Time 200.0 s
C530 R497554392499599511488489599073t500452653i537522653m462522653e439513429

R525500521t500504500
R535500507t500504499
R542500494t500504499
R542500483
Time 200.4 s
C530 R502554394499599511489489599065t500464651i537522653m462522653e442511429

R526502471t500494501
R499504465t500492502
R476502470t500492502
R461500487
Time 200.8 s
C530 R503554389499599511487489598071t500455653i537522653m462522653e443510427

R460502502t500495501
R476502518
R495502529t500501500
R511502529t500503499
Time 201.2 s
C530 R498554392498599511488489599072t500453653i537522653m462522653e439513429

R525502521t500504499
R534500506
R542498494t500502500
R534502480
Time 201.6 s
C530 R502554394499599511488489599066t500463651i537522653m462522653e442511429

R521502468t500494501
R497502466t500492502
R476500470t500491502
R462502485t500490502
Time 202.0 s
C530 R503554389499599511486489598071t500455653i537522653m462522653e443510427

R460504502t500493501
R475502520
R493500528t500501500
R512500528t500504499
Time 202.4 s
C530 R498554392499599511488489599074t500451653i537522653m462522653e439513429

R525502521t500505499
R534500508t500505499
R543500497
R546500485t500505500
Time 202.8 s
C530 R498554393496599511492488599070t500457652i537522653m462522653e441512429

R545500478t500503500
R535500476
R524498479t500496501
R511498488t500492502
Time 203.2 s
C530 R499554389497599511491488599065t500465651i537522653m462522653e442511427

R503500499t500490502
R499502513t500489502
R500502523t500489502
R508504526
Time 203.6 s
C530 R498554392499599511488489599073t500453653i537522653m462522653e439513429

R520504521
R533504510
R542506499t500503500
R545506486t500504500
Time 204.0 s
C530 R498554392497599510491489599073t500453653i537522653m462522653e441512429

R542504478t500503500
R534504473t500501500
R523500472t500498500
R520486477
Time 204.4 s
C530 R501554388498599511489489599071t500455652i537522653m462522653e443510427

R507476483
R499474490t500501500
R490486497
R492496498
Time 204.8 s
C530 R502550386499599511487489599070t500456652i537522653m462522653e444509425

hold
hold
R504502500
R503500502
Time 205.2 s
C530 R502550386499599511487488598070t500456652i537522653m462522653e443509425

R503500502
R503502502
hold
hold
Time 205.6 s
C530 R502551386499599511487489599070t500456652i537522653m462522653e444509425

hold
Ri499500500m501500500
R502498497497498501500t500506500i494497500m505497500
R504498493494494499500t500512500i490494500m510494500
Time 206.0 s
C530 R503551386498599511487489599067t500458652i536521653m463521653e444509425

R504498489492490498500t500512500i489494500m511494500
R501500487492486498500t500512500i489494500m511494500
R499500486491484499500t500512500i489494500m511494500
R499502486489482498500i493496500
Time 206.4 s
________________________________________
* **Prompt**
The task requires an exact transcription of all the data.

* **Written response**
Time 200.0 s
C530 R497554392499599511488489599073t500452653i537522653m462522653e439513429

R525500521t500504500
R535500507t500504499
R542500494t500504499
R542500483
Time 200.4 s
C530 R502554394499599511489489599065t500464651i537522653m462522653e442511429

R526502471t500494501
R499504465t500492502
R476502470t500492502
R461500487
Time 200.8 s
C530 R503554389499599511487489598071t500455653i537522653m462522653e443510427

R460502502t500495501
R476502518
R495502529t500501500
R511502529t500503499
Time 201.2 s
C530 R498554392498599511488489599072t500453653i537522653m462522653e439513429

R525502521t500504499
R534500506
R542498494t500502500
R534502480
Time 201.6 s
C530 R502554394499599511488489599066t500463651i537522653m462522653e442511429

R521502468t500494501
R497502466t500492502
R476500470t500491502
R462502485t500490502
Time 202.0 s
C530 R503554389499599511486489598071t500455653i537522653m462522653e443510427

R460504502t500493501
R475502520
R493500528t500501500
R512500528t500504499
Time 202.4 s
C530 R498554392499599511488489599074t500451653i537522653m462522653e439513429

R525502521t500505499
R534500508t500505499
R543500497
R546500485t500505500
Time 202.8 s
C530 R498554393496599511492488599070t500457652i537522653m462522653e441512429

R545500478t500503500
R535500476
R524498479t500496501
R511498488t500492502
Time 203.2 s
C530 R499554389497599511491488599065t500465651i537522653m462522653e442511427

R503500499t500490502
R499502513t500489502
R500502523t500489502
R508504526
Time 203.6 s
C530 R498554392499599511488489599073t500453653i537522653m462522653e439513429

R520504521
R533504510
R542506499t500503500
R545506486t500504500
Time 204.0 s
C530 R498554392497599510491489599073t500453653i537522653m462522653e441512429

R542504478t500503500
R534504473t500501500
R523500472t500498500
R520486477
Time 204.4 s
C530 R501554388498599511489489599071t500455652i537522653m462522653e443510427

R507476483
R499474490t500501500
R490486497
R492496498
Time 204.8 s
C530 R502550386499599511487489599070t500456652i537522653m462522653e444509425

hold
hold
R504502500
R503500502
Time 205.2 s
C530 R502550386499599511487488598070t500456652i537522653m462522653e443509425

R503500502
R503502502
hold
hold
Time 205.6 s
C530 R502551386499599511487489599070t500456652i537522653m462522653e444509425

hold
Ri499500500m501500500
R502498497497498501500t500506500i494497500m505497500
R504498493494494499500t500512500i490494500m510494500
Time 206.0 s
C530 R503551386498599511487489599067t500458652i536521653m463521653e444509425

R504498489492490498500t500512500i489494500m511494500
R501500487492486498500t500512500i489494500m511494500
R499500486491484499500t500512500i489494500m511494500
R499502486489482498500i493496500
Time 206.4 s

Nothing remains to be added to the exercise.